Church in East Sussex, England

Rehoboth Chapel is a former Strict Baptist place of worship in the hamlet of Pell Green in East Sussex, England. Pell Green is in the parish of Wadhurst in Wealden, one of six local government districts in the English county of East Sussex, and stands on the road between the market town of Wadhurst and the village of Lamberhurst in the county of Kent. Built in 1824 to replace an earlier meeting place for local Baptists, it continued in religious use until the late 20th century. The weatherboarded building—now a house—is of a similar design to another Baptist chapel at nearby Shover's Green. The building is Grade II listed.

==History==
Pell Green, one of several tiny settlements in Wadhurst's parish, is about 0.75 mi northeast of the town. In common with many places in Sussex, a county known for its broad range of Christian denominations, a Strict Baptist community developed in the early 19th century. Their first meetings in Pell Green were held in 1818. Six years later, Thomas Kemp founded and built a new chapel immediately to the west of an existing cottage to serve the community. It was successful enough to require regular extensions in its early years; work was carried out in 1828, 1831 and 1841. The original three-bay east–west layout gained a fourth bay to the west, and a lean-to was subsequently attached to this.

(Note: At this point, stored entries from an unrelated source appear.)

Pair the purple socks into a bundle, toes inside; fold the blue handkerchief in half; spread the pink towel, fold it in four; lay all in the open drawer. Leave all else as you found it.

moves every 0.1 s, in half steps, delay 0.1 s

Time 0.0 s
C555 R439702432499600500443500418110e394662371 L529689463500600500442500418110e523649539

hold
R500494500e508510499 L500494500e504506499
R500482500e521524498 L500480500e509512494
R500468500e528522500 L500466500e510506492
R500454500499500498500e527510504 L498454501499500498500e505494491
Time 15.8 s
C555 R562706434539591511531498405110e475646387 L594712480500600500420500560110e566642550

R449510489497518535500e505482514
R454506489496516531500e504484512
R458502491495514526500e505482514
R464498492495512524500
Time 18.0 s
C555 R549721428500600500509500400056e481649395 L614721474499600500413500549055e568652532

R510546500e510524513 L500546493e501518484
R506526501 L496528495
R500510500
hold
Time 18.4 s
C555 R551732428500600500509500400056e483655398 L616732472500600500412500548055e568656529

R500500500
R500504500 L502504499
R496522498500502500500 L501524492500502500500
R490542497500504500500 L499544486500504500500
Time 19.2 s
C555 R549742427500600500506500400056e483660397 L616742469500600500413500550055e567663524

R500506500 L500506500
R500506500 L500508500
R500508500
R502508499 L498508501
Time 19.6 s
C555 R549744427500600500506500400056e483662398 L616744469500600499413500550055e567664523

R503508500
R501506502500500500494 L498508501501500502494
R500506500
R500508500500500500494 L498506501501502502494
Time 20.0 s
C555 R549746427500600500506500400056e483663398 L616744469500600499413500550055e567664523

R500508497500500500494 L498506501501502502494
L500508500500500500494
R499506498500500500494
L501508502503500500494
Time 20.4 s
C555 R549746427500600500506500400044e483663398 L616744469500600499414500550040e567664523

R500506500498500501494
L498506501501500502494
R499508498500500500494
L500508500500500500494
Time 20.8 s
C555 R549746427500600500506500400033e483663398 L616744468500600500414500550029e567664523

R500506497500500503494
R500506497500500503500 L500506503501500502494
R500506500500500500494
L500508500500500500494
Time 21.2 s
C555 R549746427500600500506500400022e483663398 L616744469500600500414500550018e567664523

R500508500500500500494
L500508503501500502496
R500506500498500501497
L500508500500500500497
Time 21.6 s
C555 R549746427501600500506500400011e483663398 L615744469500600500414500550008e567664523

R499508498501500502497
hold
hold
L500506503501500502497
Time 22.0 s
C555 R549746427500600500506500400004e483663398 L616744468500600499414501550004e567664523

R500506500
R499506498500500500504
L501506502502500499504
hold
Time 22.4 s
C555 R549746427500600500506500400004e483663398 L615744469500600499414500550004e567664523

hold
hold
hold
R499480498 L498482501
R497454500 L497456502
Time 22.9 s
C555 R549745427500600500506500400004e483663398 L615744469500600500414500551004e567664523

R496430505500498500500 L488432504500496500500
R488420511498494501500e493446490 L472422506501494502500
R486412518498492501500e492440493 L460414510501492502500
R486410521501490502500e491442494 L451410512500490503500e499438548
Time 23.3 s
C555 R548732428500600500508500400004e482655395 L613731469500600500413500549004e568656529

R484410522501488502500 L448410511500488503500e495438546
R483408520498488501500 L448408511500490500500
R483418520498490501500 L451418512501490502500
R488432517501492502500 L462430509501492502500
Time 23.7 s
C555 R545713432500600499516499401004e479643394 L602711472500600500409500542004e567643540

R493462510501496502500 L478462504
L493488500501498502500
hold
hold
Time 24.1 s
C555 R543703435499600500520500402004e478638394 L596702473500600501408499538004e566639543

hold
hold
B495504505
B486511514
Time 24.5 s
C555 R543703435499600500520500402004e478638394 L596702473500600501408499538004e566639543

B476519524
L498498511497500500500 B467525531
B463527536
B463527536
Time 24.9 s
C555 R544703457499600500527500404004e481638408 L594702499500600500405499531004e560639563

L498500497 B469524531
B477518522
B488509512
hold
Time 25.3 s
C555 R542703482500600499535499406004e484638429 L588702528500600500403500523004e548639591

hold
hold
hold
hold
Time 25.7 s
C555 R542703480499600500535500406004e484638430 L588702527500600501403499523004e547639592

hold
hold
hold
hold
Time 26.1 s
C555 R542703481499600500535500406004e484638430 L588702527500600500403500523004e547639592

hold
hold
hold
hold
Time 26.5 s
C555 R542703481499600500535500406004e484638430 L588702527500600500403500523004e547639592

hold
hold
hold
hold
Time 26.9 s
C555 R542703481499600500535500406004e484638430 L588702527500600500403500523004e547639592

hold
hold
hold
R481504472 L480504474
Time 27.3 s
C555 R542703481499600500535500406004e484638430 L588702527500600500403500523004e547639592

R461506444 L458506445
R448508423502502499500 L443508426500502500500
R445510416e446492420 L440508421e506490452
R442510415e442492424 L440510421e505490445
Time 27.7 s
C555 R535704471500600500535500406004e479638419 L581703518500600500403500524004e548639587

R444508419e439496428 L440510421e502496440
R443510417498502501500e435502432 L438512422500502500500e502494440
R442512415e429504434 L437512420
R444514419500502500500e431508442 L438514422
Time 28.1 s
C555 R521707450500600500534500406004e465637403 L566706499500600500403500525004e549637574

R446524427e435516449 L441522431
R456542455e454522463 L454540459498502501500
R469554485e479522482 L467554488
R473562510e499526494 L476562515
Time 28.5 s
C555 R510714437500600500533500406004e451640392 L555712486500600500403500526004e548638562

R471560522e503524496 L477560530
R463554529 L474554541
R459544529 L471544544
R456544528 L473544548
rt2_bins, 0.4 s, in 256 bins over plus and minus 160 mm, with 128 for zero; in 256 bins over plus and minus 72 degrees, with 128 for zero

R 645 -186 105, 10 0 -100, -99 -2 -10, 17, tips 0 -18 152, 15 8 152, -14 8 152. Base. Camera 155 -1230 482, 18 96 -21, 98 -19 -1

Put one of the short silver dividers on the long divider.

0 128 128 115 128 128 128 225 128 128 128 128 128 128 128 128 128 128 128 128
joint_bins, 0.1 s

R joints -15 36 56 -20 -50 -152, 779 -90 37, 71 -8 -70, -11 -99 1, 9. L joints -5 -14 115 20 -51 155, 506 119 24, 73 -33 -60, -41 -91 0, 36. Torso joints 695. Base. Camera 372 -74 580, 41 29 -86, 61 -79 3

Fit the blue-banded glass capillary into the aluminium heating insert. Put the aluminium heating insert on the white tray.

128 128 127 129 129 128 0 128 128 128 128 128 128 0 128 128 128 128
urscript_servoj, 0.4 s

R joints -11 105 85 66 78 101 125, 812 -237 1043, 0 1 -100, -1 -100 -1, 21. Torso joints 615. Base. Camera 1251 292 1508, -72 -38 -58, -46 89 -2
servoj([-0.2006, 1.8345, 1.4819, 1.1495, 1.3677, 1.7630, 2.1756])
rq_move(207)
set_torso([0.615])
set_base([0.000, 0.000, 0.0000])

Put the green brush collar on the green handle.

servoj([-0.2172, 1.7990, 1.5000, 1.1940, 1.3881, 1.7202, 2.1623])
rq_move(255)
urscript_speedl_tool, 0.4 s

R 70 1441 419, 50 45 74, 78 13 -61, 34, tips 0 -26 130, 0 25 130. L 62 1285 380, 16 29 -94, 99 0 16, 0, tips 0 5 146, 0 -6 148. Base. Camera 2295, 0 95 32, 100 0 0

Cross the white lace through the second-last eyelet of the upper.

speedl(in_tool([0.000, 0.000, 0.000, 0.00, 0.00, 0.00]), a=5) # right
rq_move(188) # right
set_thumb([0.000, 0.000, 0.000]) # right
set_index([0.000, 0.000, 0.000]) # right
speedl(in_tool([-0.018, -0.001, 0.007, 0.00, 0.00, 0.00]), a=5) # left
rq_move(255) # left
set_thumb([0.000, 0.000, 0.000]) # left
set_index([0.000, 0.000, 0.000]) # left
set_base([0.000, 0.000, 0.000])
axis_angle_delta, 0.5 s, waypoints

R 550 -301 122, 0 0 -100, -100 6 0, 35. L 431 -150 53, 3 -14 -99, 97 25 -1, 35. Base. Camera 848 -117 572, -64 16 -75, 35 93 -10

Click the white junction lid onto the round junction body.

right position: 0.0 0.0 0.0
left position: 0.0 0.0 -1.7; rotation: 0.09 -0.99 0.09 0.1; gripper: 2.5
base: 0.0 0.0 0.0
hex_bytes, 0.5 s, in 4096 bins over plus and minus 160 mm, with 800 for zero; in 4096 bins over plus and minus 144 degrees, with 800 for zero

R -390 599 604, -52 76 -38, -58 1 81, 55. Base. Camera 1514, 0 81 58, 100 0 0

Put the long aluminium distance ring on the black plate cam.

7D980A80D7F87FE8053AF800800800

Over the years, many memorials in various forms were installed in the chapel, and formed its most important feature. The earliest, dated 1836, commemorated a local woman and was added to as more family members died. In 1844, a memorial to a member of the Kemp family was placed on the south wall; again, more names were added later. Most memorials were in the form of painted wooden boards, although there were also some stone slabs and headstones. Immersion baptism took place in a stream nearby.

The religious census of Sussex in 1851 recorded that the "Rehoboth Calvinistic Baptist Chapel" had 500 sittings, all of which were free; and attendances at morning and afternoon services were given as 235 and 300 respectively. Attendances declined in the 20th century, and in 1986 conversion to a house was suggested. This happened soon afterwards, and the building is still in residential use. Some changes have been made, such as the removal of original shutters on the south-facing windows. The chapel's registration for the solemnisation of marriages was formally cancelled by the General Register Office in March 1980.

The Rehoboth Chapel was Grade II listed on 12 April 1978.

==Architecture==
The chapel is a weatherboarded single-storey building with timber-framed walls and a slate-tiled roof with eaves. The construction date of 1824 is visible on a stone on the exterior. The three original bays have, from east to west, a large round-arched window, a doorway with a straight hood mould, and another window in the same style. The westernmost bay has an identical window and a small door, again flat-hooded. The windows are sashes and originally had wooden shutters.

The building was mostly of timber construction inside. A three-sided gallery was held up by wooden columns with decorative mouldings at the top and bottom, and three king posts supported the roof (two in the original part of the chapel and one in the western extension). The extension is given further structural stability by five iron columns on the north side. Seven burial vaults with brick walls survive underneath the chapel.